Вот и второе письмецо от тебя, мой милый друг Иван! Слава богу, мы теперь совершенно успокоились на твой счет. Кажется, никаких неприятных последствий твоя поездка иметь не будет. Состояние здоровья всех нас довольно хорошо: Любинька немножко прихварывает, да Олинька никак не может поправиться и прийти в то положение, в каком она была в доме Пушкевича. Я занимаюсь усердно, хотя не могу сказать с любовью, своим делом: кроме статьи о болотах, которую ты получил на прошедшей почте, я написал истории трех птиц и сегодня заканчиваю отделение болотной дичи.
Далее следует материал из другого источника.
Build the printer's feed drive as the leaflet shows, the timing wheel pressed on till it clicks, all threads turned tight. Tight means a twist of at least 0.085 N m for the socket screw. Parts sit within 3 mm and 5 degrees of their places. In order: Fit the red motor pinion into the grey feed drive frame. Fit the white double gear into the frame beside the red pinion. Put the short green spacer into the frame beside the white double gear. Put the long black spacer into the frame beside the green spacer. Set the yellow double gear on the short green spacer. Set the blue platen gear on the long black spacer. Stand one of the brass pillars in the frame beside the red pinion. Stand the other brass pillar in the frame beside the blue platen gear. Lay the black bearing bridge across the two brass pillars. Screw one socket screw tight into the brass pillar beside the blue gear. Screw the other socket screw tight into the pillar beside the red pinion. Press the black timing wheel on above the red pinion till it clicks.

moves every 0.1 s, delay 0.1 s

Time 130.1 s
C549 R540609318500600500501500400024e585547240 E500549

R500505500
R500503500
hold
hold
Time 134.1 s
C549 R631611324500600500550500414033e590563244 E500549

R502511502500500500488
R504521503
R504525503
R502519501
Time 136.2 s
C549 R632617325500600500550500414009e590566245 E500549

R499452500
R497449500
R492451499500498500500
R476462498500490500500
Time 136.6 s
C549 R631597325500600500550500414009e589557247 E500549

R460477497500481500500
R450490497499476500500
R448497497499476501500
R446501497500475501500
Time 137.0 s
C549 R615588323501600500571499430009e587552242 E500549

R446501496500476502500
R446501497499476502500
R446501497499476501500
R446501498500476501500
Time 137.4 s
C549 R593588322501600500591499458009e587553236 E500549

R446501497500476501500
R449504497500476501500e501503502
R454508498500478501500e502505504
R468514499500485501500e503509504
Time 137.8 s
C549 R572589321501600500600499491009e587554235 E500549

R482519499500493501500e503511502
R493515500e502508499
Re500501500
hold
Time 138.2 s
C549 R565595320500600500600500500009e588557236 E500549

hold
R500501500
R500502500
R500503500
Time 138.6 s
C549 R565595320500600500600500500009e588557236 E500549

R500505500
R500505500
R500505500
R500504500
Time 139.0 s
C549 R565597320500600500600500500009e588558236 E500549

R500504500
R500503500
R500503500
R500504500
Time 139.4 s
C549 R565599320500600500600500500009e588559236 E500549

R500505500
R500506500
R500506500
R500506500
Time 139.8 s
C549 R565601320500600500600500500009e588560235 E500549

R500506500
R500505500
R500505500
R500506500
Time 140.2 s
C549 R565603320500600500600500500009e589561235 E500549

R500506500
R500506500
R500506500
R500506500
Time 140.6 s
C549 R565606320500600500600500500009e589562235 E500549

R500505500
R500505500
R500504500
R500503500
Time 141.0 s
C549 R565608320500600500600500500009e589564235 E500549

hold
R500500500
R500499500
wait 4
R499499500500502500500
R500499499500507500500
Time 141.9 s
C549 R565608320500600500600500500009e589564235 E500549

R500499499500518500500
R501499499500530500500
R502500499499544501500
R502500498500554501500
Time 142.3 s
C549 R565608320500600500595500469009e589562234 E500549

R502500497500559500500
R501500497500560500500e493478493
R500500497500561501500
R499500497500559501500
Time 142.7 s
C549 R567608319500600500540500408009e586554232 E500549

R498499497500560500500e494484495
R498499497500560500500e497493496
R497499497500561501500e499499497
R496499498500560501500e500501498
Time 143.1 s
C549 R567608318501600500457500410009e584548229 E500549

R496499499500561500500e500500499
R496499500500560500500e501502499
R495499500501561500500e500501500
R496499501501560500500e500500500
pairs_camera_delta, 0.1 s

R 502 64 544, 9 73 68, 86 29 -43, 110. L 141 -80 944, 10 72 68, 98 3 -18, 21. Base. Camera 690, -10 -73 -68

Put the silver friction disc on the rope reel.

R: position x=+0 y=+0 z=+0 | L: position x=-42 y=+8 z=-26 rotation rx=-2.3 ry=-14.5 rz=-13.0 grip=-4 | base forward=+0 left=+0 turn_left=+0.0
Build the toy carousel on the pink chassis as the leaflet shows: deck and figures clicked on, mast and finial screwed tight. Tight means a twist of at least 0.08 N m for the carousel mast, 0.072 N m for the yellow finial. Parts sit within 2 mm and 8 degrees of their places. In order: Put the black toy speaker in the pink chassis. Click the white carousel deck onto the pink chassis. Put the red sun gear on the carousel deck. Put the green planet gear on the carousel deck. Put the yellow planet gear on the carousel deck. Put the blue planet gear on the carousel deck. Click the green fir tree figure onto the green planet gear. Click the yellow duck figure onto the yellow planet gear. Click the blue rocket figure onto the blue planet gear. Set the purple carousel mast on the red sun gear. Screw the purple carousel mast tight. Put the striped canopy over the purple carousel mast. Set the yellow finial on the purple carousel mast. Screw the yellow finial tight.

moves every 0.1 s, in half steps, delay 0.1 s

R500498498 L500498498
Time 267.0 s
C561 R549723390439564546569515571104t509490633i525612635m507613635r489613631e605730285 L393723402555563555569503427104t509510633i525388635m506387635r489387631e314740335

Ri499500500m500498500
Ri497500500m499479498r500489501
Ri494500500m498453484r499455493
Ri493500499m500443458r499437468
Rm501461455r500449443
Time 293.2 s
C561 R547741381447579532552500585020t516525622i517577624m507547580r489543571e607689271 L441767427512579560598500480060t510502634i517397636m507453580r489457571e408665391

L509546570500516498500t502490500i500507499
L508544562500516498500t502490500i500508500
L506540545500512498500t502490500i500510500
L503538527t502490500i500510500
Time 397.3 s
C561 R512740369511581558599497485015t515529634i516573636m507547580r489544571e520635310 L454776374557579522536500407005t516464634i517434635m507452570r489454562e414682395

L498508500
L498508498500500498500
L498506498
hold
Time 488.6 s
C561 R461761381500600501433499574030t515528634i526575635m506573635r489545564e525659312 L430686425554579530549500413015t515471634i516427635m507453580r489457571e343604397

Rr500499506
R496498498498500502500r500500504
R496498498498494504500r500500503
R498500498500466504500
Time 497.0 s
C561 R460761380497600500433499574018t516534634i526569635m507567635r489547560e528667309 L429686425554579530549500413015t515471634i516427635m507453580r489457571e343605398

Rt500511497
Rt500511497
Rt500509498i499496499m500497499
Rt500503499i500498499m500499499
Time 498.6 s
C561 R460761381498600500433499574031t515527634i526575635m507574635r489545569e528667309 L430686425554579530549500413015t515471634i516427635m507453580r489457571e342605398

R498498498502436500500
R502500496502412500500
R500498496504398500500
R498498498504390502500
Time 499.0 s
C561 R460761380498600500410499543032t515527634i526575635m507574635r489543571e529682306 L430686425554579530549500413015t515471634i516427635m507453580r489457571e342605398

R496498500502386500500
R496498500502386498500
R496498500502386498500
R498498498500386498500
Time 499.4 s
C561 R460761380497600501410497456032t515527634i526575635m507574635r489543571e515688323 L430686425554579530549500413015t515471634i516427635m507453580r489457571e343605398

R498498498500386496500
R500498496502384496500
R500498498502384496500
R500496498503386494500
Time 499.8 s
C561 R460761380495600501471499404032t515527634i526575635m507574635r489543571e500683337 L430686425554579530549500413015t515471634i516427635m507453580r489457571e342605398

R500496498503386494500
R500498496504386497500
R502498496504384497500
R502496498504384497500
Не знаю скоро ли примусь за отдел водяной дичи; но покуда меня не тянет к ней, а пока не потянет до тех пор и писать не стану. Вчера читали Гоголю дупельшнепа и горшнепа и он чрезвычайно был доволен, даже выпросил себе всё, чтобы перечесть у себя дома; конечно если б я был теперь способен чем нибудь поощряться, то внимание Гоголя должно было поощрить меня; но...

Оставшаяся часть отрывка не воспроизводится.